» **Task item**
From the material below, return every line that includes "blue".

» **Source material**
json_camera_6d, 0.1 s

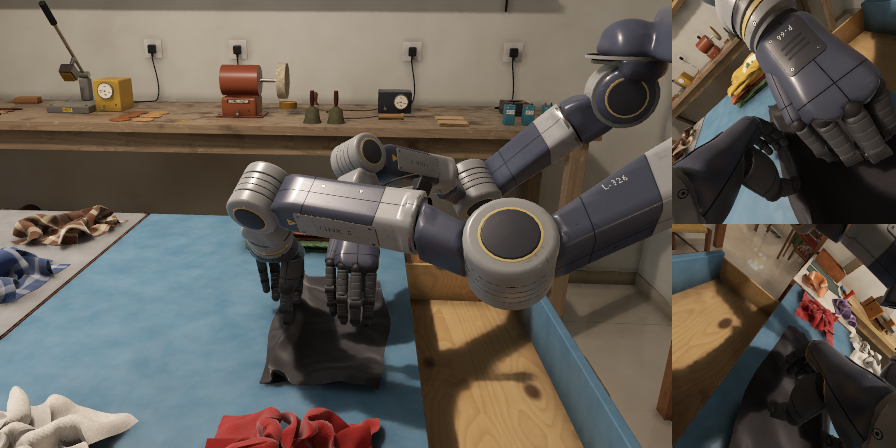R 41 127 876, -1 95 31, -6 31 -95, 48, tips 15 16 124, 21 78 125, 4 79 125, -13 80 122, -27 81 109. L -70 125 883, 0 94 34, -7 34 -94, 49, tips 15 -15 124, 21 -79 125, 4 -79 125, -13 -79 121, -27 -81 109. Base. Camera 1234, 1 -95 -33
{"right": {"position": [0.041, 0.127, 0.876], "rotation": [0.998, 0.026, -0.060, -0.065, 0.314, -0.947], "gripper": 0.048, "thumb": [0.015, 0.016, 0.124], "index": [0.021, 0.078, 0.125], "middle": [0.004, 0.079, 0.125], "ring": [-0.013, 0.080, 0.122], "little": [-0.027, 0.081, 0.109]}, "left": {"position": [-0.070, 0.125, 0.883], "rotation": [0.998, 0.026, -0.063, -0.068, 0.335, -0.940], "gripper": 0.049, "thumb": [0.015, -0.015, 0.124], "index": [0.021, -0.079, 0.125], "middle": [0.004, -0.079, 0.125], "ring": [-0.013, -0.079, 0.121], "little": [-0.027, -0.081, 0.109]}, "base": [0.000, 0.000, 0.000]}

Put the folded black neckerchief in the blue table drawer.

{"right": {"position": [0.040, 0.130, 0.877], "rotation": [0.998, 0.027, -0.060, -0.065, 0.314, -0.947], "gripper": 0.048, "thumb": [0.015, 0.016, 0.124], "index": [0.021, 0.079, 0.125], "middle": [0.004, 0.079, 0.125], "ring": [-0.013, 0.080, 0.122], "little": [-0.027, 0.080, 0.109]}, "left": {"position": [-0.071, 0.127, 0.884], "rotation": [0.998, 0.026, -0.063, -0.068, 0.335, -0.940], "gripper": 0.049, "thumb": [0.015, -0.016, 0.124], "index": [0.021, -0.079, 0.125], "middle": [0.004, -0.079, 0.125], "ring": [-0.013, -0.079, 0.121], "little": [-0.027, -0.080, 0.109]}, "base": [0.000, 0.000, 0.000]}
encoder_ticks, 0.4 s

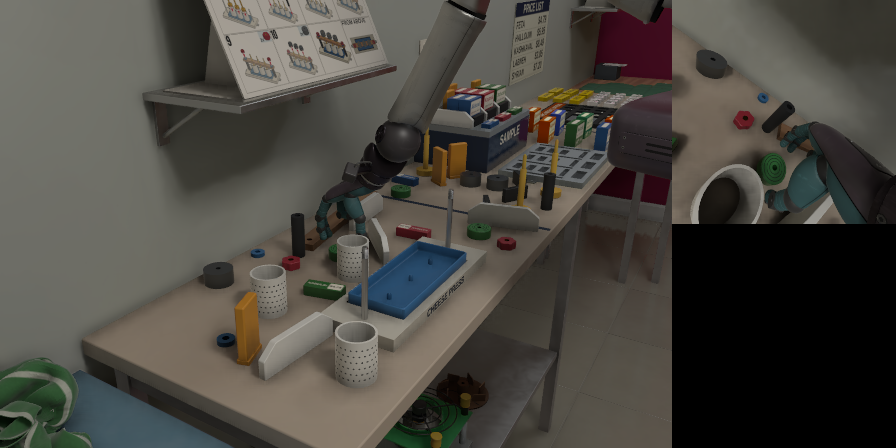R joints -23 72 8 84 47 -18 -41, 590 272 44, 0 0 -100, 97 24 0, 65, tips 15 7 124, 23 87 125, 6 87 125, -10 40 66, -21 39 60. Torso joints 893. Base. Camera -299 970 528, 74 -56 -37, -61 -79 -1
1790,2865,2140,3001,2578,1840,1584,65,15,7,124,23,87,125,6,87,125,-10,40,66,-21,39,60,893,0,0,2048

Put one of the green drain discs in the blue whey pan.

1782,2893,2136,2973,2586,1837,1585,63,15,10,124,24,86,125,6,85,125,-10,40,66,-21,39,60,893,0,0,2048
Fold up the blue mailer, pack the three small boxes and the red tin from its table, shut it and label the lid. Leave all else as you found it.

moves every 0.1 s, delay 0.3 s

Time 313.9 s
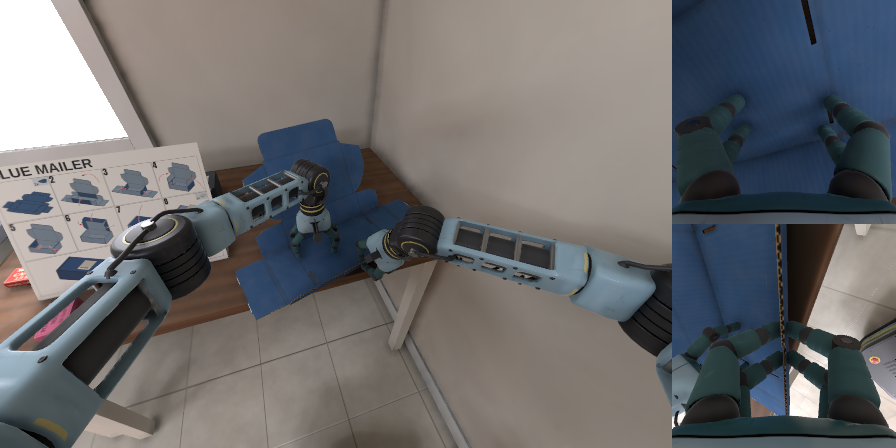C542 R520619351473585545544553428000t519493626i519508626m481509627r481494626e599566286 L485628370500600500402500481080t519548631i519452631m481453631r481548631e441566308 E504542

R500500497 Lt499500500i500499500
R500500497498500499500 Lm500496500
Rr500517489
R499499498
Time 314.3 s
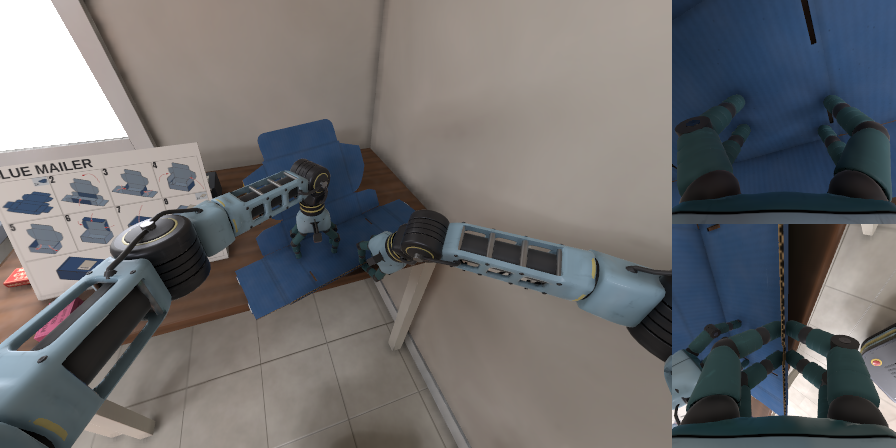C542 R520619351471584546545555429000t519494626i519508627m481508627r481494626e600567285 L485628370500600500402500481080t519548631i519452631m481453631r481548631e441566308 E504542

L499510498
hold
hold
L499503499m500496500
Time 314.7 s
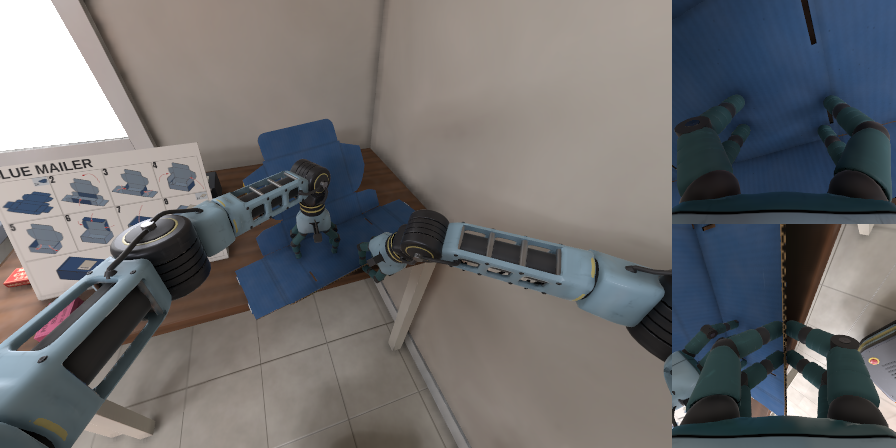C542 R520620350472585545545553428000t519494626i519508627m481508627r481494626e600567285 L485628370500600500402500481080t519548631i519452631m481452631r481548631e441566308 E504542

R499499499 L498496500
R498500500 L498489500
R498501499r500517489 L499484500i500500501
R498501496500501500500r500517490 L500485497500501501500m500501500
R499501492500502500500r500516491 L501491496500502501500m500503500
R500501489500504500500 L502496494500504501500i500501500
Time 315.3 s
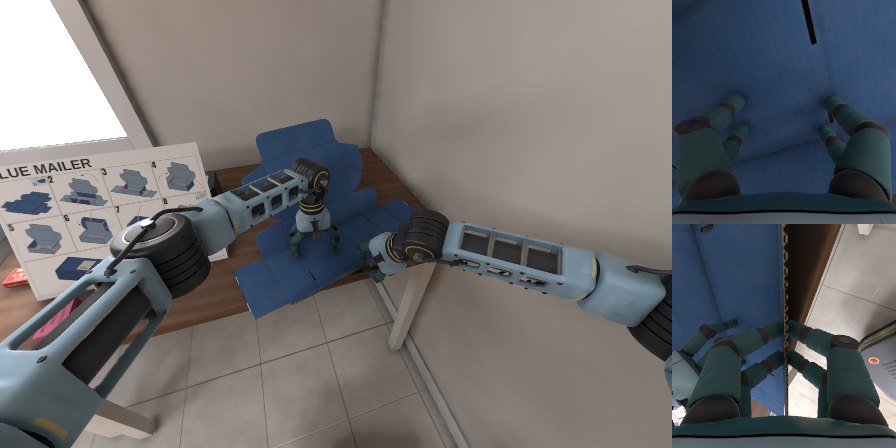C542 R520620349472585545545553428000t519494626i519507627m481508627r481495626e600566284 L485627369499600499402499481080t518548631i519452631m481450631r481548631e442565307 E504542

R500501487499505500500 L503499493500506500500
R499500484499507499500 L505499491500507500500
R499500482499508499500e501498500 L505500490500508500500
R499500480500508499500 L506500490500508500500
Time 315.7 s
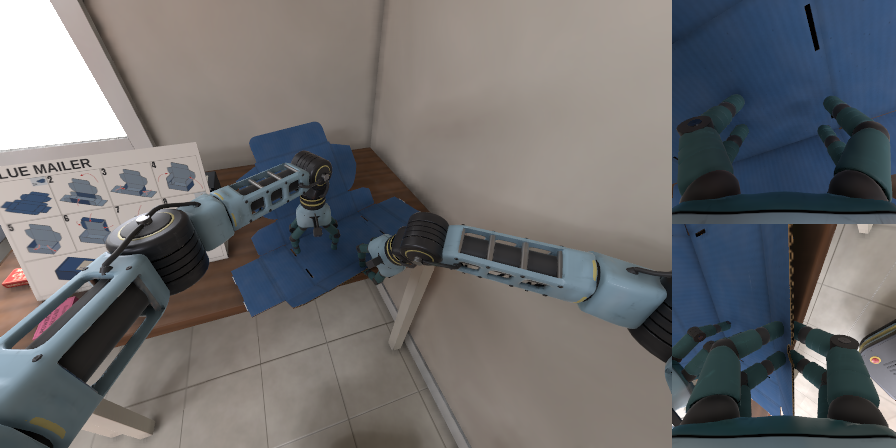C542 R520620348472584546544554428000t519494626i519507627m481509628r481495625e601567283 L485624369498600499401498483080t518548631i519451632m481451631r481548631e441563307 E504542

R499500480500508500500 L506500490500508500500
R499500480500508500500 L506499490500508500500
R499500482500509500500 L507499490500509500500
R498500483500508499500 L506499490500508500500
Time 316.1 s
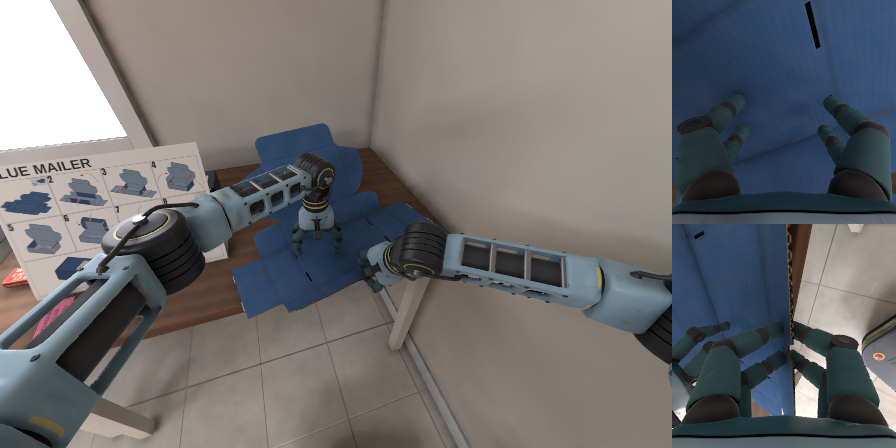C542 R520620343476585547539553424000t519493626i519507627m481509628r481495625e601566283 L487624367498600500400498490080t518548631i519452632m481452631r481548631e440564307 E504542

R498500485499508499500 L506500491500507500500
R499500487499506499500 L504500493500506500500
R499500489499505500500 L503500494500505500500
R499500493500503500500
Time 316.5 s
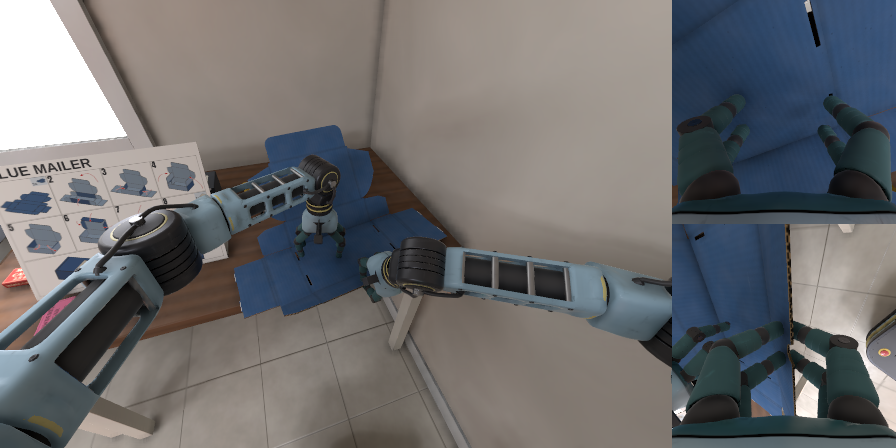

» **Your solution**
Put the folded black neckerchief in the blue table drawer.
Put one of the green drain discs in the blue whey pan.
Fold up the blue mailer, pack the three small boxes and the red tin from its table, shut it and label the lid. Leave all else as you found it.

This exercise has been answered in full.